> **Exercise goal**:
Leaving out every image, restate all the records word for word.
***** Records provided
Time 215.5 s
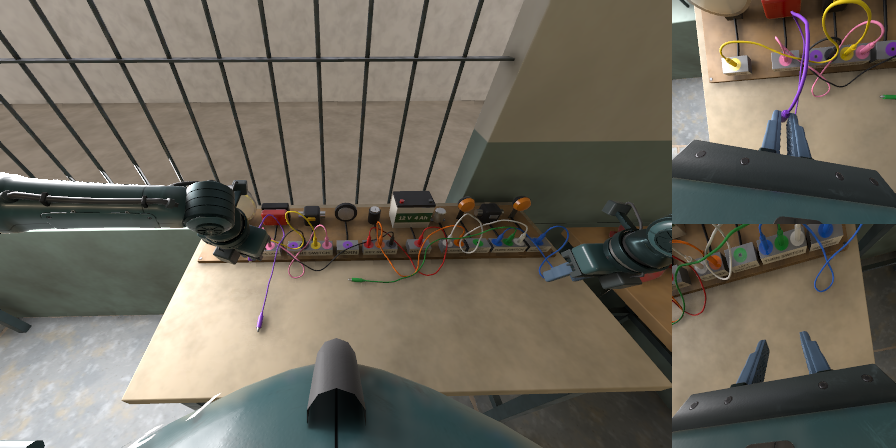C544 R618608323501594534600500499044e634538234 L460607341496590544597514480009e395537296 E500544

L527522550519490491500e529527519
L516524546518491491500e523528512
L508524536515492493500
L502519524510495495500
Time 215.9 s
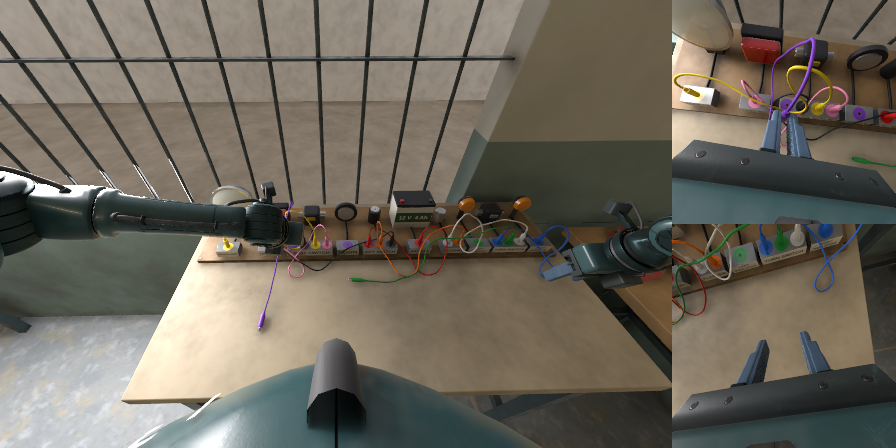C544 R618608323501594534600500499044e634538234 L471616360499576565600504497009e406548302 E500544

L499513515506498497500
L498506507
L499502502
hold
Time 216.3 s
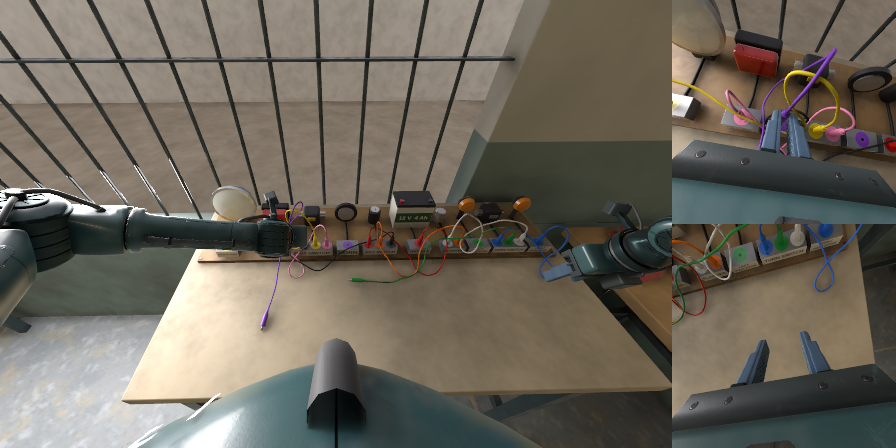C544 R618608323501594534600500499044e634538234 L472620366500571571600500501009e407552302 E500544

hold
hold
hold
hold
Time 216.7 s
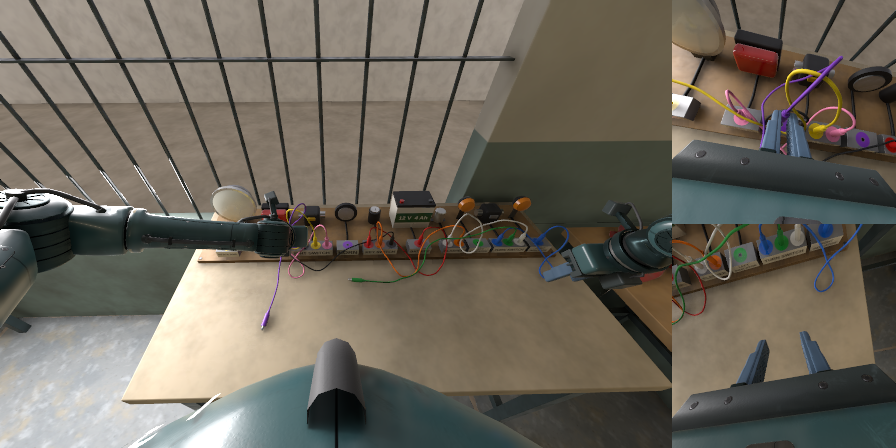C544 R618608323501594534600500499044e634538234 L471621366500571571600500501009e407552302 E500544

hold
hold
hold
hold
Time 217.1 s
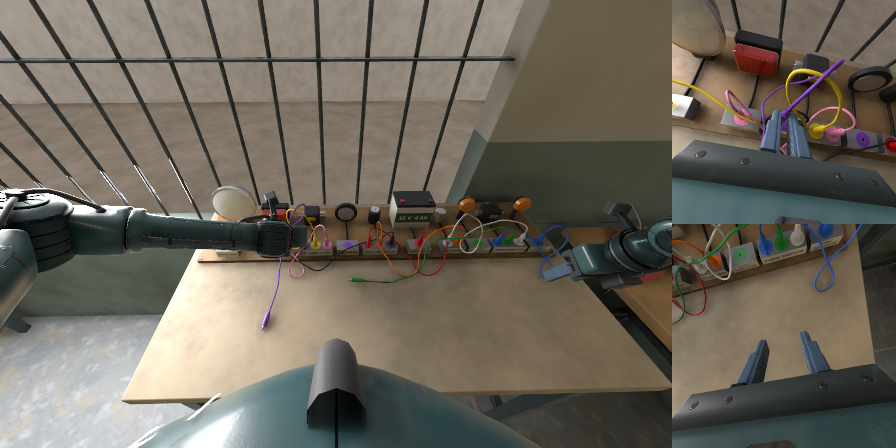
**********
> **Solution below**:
Time 215.5 s
C544 R618608323501594534600500499044e634538234 L460607341496590544597514480009e395537296 E500544

L527522550519490491500e529527519
L516524546518491491500e523528512
L508524536515492493500
L502519524510495495500
Time 215.9 s
C544 R618608323501594534600500499044e634538234 L471616360499576565600504497009e406548302 E500544

L499513515506498497500
L498506507
L499502502
hold
Time 216.3 s
C544 R618608323501594534600500499044e634538234 L472620366500571571600500501009e407552302 E500544

hold
hold
hold
hold
Time 216.7 s
C544 R618608323501594534600500499044e634538234 L471621366500571571600500501009e407552302 E500544

hold
hold
hold
hold
Time 217.1 s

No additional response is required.